Research & Papers

New paper proves no AI feature ranking is reliable when data is correlated

68% of datasets show instability; DASH method offers a mathematically optimal fix.

Deep Dive

Researchers from an anonymous team (Caraker, Arnold, Rhoads) have released a landmark paper proving that no feature attribution ranking can simultaneously satisfy three desirable properties—faithfulness, stability, and completeness—when features are collinear. For collinear pairs, ranking effectively reduces to a coin flip. The proof is quantitative: the attribution ratio diverges as 1/(1-rho^2) for gradient boosting, is infinite for Lasso, and converges for random forests.
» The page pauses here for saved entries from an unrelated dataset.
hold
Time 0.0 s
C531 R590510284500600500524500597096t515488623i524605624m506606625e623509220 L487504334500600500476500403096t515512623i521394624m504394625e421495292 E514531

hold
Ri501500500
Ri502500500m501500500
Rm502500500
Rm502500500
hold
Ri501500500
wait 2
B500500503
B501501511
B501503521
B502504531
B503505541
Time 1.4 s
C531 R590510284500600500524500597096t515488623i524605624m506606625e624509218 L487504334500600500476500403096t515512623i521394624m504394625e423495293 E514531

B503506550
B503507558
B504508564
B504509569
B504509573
The authors characterize the entire design space: only two families of methods exist—faithful-complete methods that are unstable (rankings flip up to 50% of the time) and ensemble methods like DASH that are stable and report ties for symmetric features.
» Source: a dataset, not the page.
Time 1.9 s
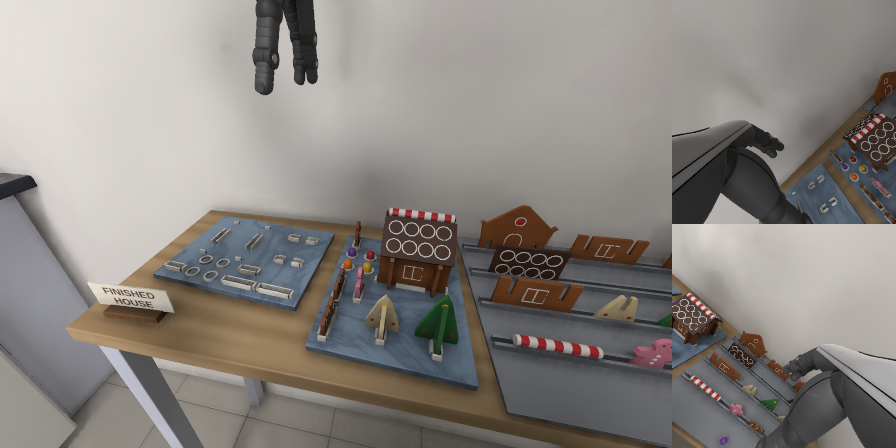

To mitigate the problem, the team introduces DASH (Diversified Aggregation of SHAP), a Pareto-optimal ensemble method that achieves the Cramér-Rao variance bound with a tight ensemble size formula. In a survey of 77 public datasets, 68% exhibited attribution instability. The framework includes practical diagnostics—a Z-test workflow and single-model screening tool—and has direct consequences for fairness auditing: SHAP-based proxy discrimination audits are provably unreliable under collinearity. The entire impossibility theorem, design space theorem, and diagnostics are mechanically verified in Lean 4 (305 theorems from 16 axioms, 0 sorry)—the first formally verified impossibility in explainable AI.

Key Points
  • No feature ranking can be faithful, stable, and complete under collinearity; rankings flip up to 50% of the time for collinear pairs.
  • DASH (Diversified Aggregation of SHAP) is a provably Pareto-optimal ensemble method that achieves the Cramér-Rao variance bound.
  • 68% of 77 surveyed public datasets exhibit attribution instability; the findings are formally verified with 305 Lean 4 theorems.

Why It Matters

This proves that popular SHAP-based fairness audits are unreliable—a direct challenge to current AI governance practices.